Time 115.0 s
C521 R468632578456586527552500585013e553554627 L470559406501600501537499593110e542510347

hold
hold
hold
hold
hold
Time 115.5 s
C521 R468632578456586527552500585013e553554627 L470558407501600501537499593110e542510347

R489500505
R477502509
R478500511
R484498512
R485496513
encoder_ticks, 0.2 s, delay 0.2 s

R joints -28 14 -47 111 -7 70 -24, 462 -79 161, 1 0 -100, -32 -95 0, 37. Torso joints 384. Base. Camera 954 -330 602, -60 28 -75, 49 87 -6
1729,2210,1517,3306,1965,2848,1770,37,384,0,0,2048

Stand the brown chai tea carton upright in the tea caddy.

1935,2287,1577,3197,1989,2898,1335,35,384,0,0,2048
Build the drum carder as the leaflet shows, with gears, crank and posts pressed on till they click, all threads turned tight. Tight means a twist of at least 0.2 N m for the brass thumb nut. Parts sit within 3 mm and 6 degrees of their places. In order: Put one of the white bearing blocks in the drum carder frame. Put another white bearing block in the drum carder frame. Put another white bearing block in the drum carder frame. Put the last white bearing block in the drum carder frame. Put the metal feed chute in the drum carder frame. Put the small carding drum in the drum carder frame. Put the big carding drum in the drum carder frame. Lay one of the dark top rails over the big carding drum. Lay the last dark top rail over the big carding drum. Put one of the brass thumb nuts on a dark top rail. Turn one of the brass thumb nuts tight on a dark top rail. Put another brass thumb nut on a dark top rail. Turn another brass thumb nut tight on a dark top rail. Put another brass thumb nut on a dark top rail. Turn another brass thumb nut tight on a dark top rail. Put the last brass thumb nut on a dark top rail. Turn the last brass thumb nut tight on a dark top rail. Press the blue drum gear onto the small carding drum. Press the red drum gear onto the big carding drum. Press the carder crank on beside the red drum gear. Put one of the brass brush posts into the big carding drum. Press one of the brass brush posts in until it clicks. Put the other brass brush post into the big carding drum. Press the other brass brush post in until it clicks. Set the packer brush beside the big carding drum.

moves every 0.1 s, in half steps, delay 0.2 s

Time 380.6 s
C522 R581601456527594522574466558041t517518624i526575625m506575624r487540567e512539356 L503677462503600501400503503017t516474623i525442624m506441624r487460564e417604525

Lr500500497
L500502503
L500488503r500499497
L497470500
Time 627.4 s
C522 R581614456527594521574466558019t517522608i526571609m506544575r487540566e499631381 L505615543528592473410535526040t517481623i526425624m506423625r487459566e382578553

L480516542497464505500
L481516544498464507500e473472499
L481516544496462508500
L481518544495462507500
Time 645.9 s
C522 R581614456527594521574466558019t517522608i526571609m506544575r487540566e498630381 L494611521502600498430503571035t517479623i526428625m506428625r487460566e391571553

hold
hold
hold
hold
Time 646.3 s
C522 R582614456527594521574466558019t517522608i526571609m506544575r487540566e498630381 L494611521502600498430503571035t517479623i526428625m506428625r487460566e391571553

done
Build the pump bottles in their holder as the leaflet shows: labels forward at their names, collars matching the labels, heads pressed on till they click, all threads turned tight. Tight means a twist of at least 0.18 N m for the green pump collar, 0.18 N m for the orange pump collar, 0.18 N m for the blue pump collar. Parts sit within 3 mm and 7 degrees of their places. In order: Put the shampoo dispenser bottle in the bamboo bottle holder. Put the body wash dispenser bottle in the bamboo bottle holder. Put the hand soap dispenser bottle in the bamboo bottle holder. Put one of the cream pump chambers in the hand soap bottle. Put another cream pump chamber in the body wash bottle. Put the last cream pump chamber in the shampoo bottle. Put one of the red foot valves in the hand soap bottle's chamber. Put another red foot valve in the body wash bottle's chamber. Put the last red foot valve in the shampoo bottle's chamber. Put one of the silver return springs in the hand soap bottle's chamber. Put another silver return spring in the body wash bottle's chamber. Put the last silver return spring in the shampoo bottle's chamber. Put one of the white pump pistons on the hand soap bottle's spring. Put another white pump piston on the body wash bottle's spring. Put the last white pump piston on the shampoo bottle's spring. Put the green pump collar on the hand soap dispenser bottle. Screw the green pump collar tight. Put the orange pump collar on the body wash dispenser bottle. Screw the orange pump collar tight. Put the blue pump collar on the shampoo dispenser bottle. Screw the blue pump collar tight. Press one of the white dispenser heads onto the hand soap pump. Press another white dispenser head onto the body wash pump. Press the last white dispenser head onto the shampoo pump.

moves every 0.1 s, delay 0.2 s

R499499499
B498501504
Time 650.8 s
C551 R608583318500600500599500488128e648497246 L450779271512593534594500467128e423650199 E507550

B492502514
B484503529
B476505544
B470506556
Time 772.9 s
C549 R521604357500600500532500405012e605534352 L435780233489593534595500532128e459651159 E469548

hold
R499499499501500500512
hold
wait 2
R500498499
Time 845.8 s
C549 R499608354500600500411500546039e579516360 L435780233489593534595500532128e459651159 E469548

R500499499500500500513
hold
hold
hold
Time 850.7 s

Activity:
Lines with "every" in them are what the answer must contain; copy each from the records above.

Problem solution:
moves every 0.1 s, in half steps, delay 0.2 s
moves every 0.1 s, delay 0.2 s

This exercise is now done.